Towards an ultra-high voltage DC cable insulation – Adsorption of Charge Carriers in Polyethylene Nanocomposites
Project description:
In previous PhD projects (New insulation materials for next generation of high voltage direct current cable)advanced nanocomposites as a new conceptual design of electrical insulation for high voltage direct current (HVDC) cables were evolved. Todays HVDC-cables are limited to the electrical properties of the insulating cross-linked polyethylene (XLPE), and this at a voltage that is not enough to facilitate efficient long-distance transmission (≈20000 km). The incorporation of metal-oxides in XLPE significantly improves the electrical properties, with higher breakdown strength and better space charge distribution.

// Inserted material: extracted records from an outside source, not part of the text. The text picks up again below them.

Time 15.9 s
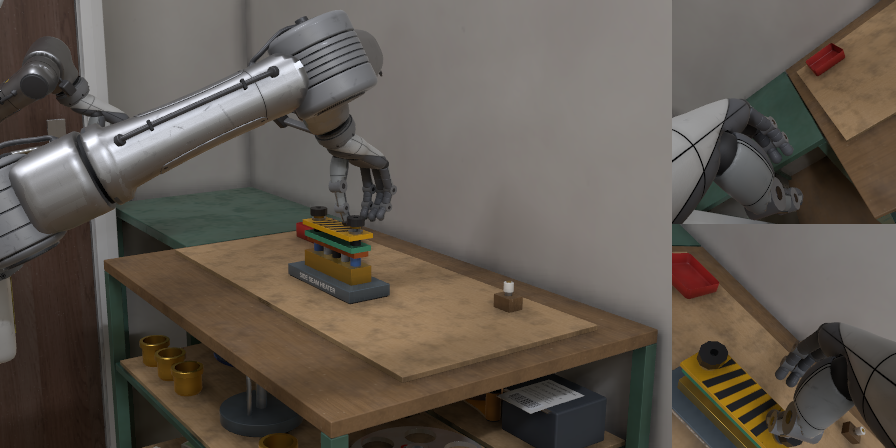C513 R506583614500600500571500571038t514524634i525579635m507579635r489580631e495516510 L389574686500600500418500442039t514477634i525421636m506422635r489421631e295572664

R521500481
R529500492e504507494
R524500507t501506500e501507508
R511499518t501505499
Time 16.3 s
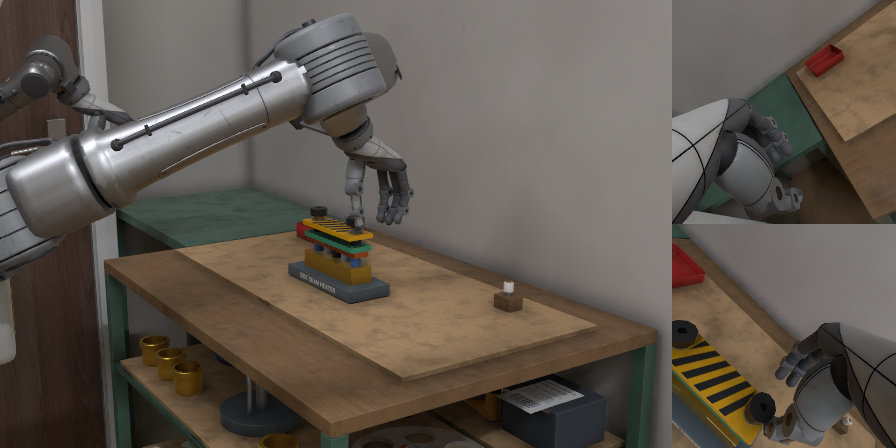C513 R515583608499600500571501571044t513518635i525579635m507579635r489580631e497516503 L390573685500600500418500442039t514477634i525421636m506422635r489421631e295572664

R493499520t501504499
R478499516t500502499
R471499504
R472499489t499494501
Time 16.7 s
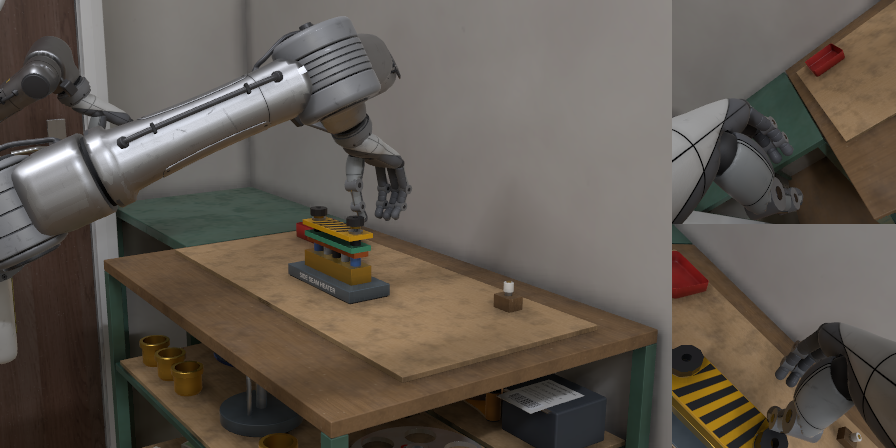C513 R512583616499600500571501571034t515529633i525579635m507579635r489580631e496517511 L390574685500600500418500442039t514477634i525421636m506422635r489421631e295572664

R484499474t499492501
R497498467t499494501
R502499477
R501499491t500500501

By careful tailoring of the interface of the incorporated nanoparticles, properties of the insulating nanocomposite may be reached that enables an increase in voltage in the HVDC-cables from todays 320 KV to 800 KV.

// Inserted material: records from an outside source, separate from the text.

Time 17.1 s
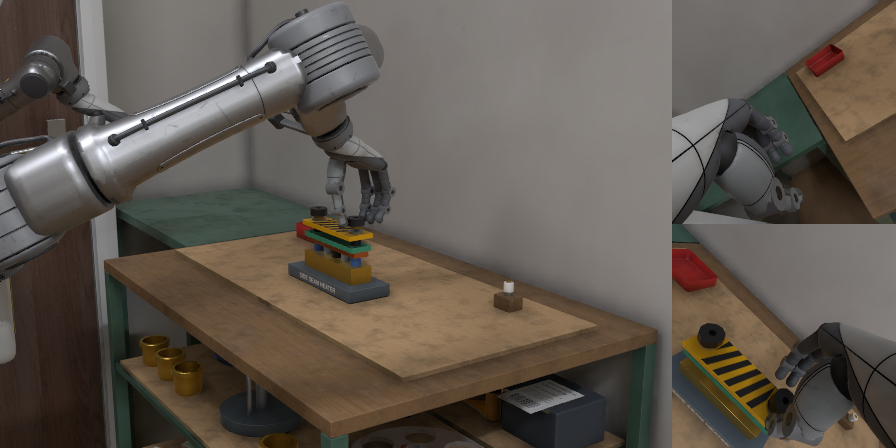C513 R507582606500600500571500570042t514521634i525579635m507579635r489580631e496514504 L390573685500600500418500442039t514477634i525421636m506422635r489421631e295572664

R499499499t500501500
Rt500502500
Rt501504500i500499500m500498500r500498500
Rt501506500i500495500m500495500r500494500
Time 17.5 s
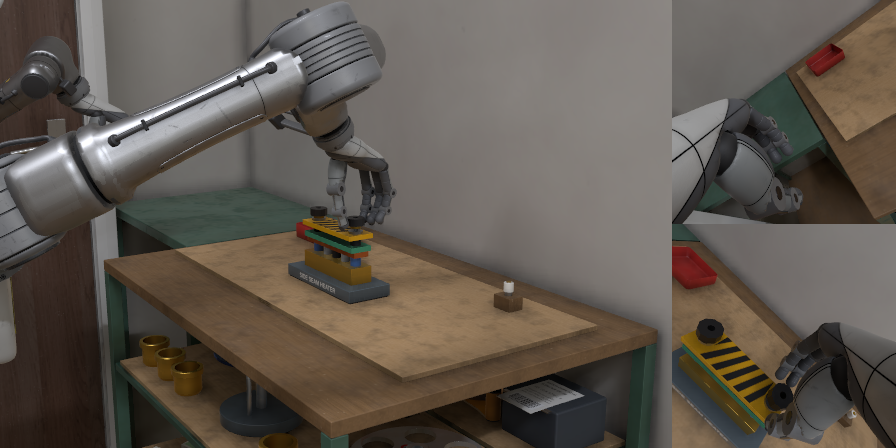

The previous projects went from A to Z, including synthesis of meta-oxide nanoparticles, surface modification of nanoparticles, compounding of nano-particles with low density polyethylene (LDPE) with thorough electrical and mechanical characterization. The nanoparticles are synthesized in-house to get control over crucial parameters such as; the size, morphology, low concentration of agglomeration, degree of contaminants, reproducibility and a complete knowledge about the particles history. The chosen metal-oxide, Zinc Oxide (ZnO), Magnesium Oxide (MgO) and alumina (Al2O3) are synthesized via wet precipitation; and furthermore the surface of nanoparticles with hydroxyl groups can be made multifunctional with known chemistry. The metal-oxides have different intrinsic properties such as band gap width, resistivity and crystal lattice, introducing different electrical properties to nanocomposites.

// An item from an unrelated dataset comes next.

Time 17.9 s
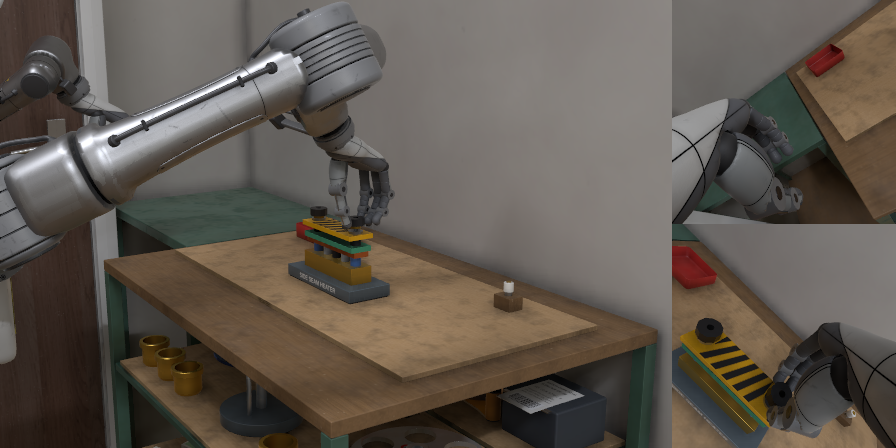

Key parameters for HVDC insulation materials, e.g. DC conductivity, are however not well understood for LDPE nanocomposites. In this project the developed LDPE composites will therefore be further characterized for a better understanding of the improved conductivity compared to neat LDPE. The influence of polar molecules, already present in HVDC cable insulation today due to crosslinking of LDPE, on the electrical properties will be investigated. In addition, the presence of water is also important, especially for composites, since the inorganic particles have a large surface area that can adsorb water. Furthermore, new LDPE composites will also be developed to continue the study about important parameters of the synthesized metal oxide nanoparticles for improved electrical properties.